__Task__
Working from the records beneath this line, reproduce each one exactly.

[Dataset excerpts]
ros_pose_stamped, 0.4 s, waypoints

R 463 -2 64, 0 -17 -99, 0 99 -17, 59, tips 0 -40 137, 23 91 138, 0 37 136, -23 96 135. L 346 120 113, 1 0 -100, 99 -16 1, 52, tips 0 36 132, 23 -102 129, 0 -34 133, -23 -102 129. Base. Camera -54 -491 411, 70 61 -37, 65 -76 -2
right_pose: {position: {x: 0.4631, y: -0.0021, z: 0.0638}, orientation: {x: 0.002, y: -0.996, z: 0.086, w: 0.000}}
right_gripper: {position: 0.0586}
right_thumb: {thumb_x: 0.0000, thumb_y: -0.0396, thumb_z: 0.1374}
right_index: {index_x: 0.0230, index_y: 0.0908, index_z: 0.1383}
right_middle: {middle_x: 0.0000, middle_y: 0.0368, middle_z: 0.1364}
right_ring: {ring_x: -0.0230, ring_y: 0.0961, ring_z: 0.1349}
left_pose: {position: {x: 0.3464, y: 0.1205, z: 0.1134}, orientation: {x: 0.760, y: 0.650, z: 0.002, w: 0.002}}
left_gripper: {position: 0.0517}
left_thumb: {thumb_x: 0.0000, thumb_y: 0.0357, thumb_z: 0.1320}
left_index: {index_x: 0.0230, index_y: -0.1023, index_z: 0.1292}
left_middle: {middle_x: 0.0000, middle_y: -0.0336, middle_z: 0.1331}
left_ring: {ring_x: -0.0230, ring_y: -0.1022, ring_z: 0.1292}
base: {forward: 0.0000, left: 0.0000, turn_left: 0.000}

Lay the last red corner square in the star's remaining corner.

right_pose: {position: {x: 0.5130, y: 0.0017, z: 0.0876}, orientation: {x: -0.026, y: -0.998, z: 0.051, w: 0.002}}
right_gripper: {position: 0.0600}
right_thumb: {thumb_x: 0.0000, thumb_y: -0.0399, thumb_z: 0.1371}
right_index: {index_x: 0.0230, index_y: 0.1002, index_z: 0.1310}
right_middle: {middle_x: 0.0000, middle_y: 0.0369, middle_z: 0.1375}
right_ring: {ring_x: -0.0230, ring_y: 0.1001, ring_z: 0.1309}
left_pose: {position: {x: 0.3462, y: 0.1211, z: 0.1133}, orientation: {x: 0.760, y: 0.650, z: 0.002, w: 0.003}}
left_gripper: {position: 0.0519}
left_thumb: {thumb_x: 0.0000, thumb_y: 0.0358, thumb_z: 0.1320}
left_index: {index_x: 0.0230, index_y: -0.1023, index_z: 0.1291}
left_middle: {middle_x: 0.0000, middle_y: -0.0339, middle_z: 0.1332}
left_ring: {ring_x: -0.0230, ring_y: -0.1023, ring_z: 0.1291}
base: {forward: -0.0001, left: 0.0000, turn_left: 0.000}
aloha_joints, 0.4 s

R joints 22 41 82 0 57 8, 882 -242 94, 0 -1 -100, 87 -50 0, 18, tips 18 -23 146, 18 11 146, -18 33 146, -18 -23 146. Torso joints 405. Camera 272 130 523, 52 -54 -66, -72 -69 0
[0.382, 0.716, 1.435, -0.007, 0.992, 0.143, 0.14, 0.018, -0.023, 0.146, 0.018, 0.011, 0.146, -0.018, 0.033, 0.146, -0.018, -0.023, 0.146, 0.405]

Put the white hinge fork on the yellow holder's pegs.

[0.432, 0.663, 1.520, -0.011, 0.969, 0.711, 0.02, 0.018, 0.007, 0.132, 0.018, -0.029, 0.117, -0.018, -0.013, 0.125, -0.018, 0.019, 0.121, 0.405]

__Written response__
ros_pose_stamped, 0.4 s, waypoints

R 463 -2 64, 0 -17 -99, 0 99 -17, 59, tips 0 -40 137, 23 91 138, 0 37 136, -23 96 135. L 346 120 113, 1 0 -100, 99 -16 1, 52, tips 0 36 132, 23 -102 129, 0 -34 133, -23 -102 129. Base. Camera -54 -491 411, 70 61 -37, 65 -76 -2
right_pose: {position: {x: 0.4631, y: -0.0021, z: 0.0638}, orientation: {x: 0.002, y: -0.996, z: 0.086, w: 0.000}}
right_gripper: {position: 0.0586}
right_thumb: {thumb_x: 0.0000, thumb_y: -0.0396, thumb_z: 0.1374}
right_index: {index_x: 0.0230, index_y: 0.0908, index_z: 0.1383}
right_middle: {middle_x: 0.0000, middle_y: 0.0368, middle_z: 0.1364}
right_ring: {ring_x: -0.0230, ring_y: 0.0961, ring_z: 0.1349}
left_pose: {position: {x: 0.3464, y: 0.1205, z: 0.1134}, orientation: {x: 0.760, y: 0.650, z: 0.002, w: 0.002}}
left_gripper: {position: 0.0517}
left_thumb: {thumb_x: 0.0000, thumb_y: 0.0357, thumb_z: 0.1320}
left_index: {index_x: 0.0230, index_y: -0.1023, index_z: 0.1292}
left_middle: {middle_x: 0.0000, middle_y: -0.0336, middle_z: 0.1331}
left_ring: {ring_x: -0.0230, ring_y: -0.1022, ring_z: 0.1292}
base: {forward: 0.0000, left: 0.0000, turn_left: 0.000}

Lay the last red corner square in the star's remaining corner.

right_pose: {position: {x: 0.5130, y: 0.0017, z: 0.0876}, orientation: {x: -0.026, y: -0.998, z: 0.051, w: 0.002}}
right_gripper: {position: 0.0600}
right_thumb: {thumb_x: 0.0000, thumb_y: -0.0399, thumb_z: 0.1371}
right_index: {index_x: 0.0230, index_y: 0.1002, index_z: 0.1310}
right_middle: {middle_x: 0.0000, middle_y: 0.0369, middle_z: 0.1375}
right_ring: {ring_x: -0.0230, ring_y: 0.1001, ring_z: 0.1309}
left_pose: {position: {x: 0.3462, y: 0.1211, z: 0.1133}, orientation: {x: 0.760, y: 0.650, z: 0.002, w: 0.003}}
left_gripper: {position: 0.0519}
left_thumb: {thumb_x: 0.0000, thumb_y: 0.0358, thumb_z: 0.1320}
left_index: {index_x: 0.0230, index_y: -0.1023, index_z: 0.1291}
left_middle: {middle_x: 0.0000, middle_y: -0.0339, middle_z: 0.1332}
left_ring: {ring_x: -0.0230, ring_y: -0.1023, ring_z: 0.1291}
base: {forward: -0.0001, left: 0.0000, turn_left: 0.000}
aloha_joints, 0.4 s

R joints 22 41 82 0 57 8, 882 -242 94, 0 -1 -100, 87 -50 0, 18, tips 18 -23 146, 18 11 146, -18 33 146, -18 -23 146. Torso joints 405. Camera 272 130 523, 52 -54 -66, -72 -69 0
[0.382, 0.716, 1.435, -0.007, 0.992, 0.143, 0.14, 0.018, -0.023, 0.146, 0.018, 0.011, 0.146, -0.018, 0.033, 0.146, -0.018, -0.023, 0.146, 0.405]

Put the white hinge fork on the yellow holder's pegs.

[0.432, 0.663, 1.520, -0.011, 0.969, 0.711, 0.02, 0.018, 0.007, 0.132, 0.018, -0.029, 0.117, -0.018, -0.013, 0.125, -0.018, 0.019, 0.121, 0.405]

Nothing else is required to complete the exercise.